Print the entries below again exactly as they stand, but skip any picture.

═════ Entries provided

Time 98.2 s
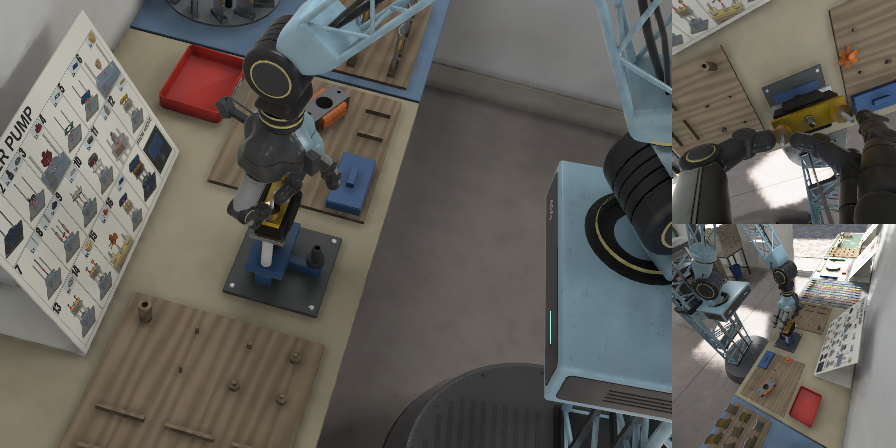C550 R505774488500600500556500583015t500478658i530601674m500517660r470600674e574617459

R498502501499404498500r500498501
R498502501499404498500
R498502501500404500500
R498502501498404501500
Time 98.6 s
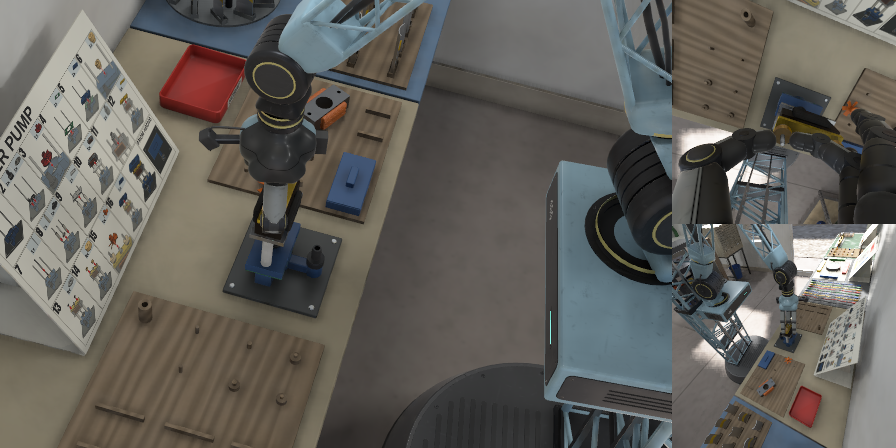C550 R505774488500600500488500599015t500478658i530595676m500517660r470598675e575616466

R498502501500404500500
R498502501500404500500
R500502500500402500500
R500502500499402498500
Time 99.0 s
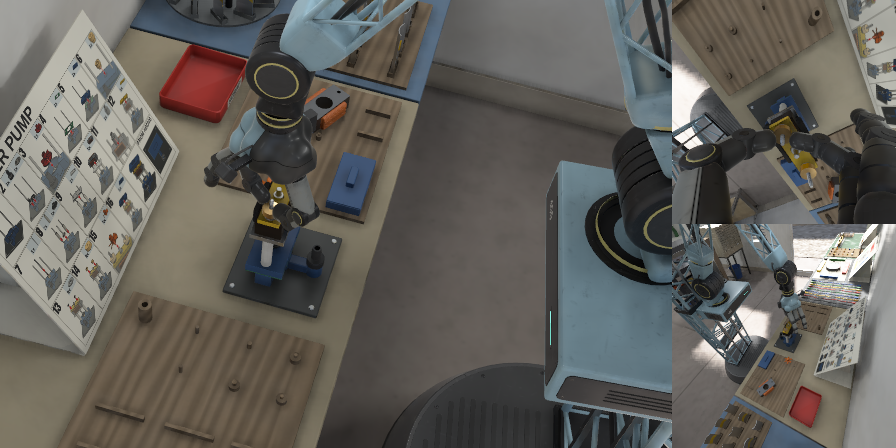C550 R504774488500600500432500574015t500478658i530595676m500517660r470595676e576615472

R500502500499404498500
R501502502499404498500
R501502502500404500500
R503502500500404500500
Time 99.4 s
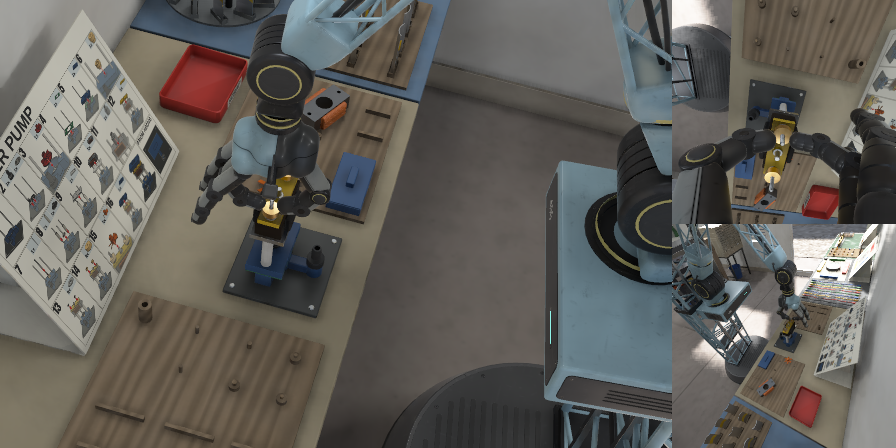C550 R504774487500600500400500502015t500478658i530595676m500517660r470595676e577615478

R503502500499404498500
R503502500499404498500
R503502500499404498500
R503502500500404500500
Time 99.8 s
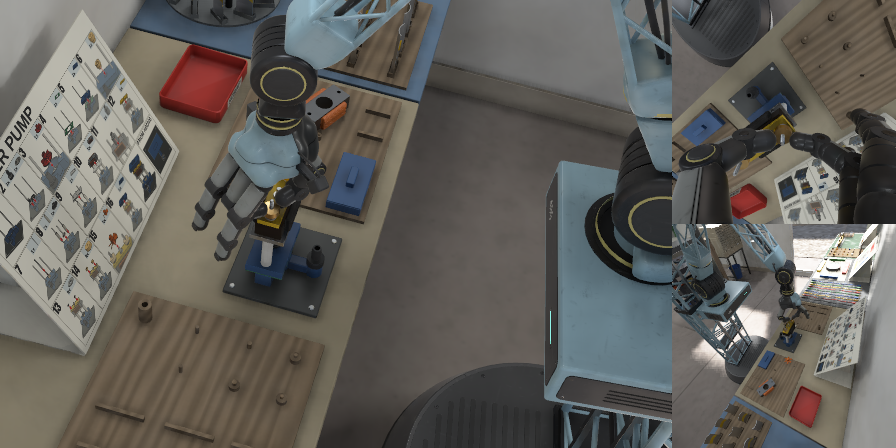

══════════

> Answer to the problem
Time 98.2 s
C550 R505774488500600500556500583015t500478658i530601674m500517660r470600674e574617459

R498502501499404498500r500498501
R498502501499404498500
R498502501500404500500
R498502501498404501500
Time 98.6 s
C550 R505774488500600500488500599015t500478658i530595676m500517660r470598675e575616466

R498502501500404500500
R498502501500404500500
R500502500500402500500
R500502500499402498500
Time 99.0 s
C550 R504774488500600500432500574015t500478658i530595676m500517660r470595676e576615472

R500502500499404498500
R501502502499404498500
R501502502500404500500
R503502500500404500500
Time 99.4 s
C550 R504774487500600500400500502015t500478658i530595676m500517660r470595676e577615478

R503502500499404498500
R503502500499404498500
R503502500499404498500
R503502500500404500500
Time 99.8 s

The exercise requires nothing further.